Сквозь толпу медленно идет седая простоволосая баба. Она сейчас не видит никого, идет прямо на Кольку. Тот продолжает поначалу хорохориться, но чем ближе подходит простоволосая женщина, с лицом закопченным, темноватым и с белыми остановившимися глазами, тем тише становится Колька, а потом он начинает пятиться от женщины, но она неожиданно для всех делает прыжок, звериный, отчаянный, вцепляется в Колькины уши, рвет их и кричит на одной ноте – исступленно и жутко. Ее с трудом отрывают от Колькиной, враз окровавевшей головы. Женщина бьется в руках госполитохрановцев и кричит:

– Плевать я хотела на вашу землю и на твою революцию! Гад! На кой она мне, если ты Машку мою опоганил?!

– Чего вы требуете для него? – спрашивает побелевший Постышев. – Какого наказания?

Мужики молчат.

На востоке, толчками, поднимается из-за сопок красный диск солнца. Он разрезан синей полосой туч.

– Смерти ему мало! – говорит женщина, ослабевшая от крика. – Мало ему смерти, иуде подлому.

– Дурачье! – кричит Колька. – Вот продадут вас коммунисты белым – тогда заплачете. Я ж добра вам хочу! Я ж полной свободы вам хочу!

– К стенке его! – говорит Суржиков. – К стенке!

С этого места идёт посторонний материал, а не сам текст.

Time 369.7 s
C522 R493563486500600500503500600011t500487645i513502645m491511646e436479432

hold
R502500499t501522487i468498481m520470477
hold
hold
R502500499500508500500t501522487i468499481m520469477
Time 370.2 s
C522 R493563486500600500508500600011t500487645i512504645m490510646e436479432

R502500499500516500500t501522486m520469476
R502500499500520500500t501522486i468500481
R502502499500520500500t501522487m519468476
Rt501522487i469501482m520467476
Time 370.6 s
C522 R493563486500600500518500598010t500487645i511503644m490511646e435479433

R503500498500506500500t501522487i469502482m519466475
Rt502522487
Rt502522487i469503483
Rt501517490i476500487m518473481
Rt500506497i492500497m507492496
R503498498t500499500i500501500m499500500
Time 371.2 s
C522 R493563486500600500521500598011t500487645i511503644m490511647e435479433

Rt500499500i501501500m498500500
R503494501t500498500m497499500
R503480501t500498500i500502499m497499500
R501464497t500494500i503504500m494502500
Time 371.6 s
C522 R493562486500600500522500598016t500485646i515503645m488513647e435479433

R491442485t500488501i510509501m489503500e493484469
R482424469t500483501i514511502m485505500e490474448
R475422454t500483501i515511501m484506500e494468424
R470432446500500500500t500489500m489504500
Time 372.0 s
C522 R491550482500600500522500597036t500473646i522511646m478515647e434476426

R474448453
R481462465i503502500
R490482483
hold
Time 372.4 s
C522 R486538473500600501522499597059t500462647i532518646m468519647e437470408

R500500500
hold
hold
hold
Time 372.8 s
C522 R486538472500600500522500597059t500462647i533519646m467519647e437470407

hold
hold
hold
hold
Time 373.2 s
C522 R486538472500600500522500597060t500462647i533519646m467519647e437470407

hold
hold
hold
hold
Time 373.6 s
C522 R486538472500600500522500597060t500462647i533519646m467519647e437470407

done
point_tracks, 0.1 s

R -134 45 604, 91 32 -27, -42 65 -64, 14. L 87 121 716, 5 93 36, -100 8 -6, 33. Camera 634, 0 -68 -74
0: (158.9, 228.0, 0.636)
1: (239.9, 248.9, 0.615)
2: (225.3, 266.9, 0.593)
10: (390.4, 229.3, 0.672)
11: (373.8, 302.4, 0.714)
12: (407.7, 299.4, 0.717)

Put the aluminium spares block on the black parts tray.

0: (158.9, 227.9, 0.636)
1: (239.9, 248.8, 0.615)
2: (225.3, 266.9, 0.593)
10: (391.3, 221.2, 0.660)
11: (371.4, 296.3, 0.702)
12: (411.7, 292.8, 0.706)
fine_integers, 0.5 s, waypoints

Кричит воронье, чиркает черными молниями по красному диску солнца. Небо розовеет исподволь, постепенно – с севера на юг. Тайга смотрится на просвет – как черепаховый, старинной работы, гребень – по вершинам далеких сопок.

И гулко, широко звучит залп.

Эхо грохочет в сопках, балуется, похохатывает и резко смолкает.

К бронепоезду идут бойцы. За ними, растянувшись цепочкой, во главе с Кульковым и Суржиковым, тянутся давешние «повстанцы».

Кульков, обежав по глубокому снегу колонну с бронепоезда, запыхавшись, обращается к Постышеву:

– Павел Петрович, ты позволь нам сразу на передовую, чтоб кровью искупить.

– Не его надо было стрелять, – сквозь зубы цедит Постышев, – а тебя – большевика! Ишь либерал! Ты добренький, а комиссар Постышев пусть стреляет, да? Ты молчи только, ты сейчас молчи, потому что нет тебе оправдания!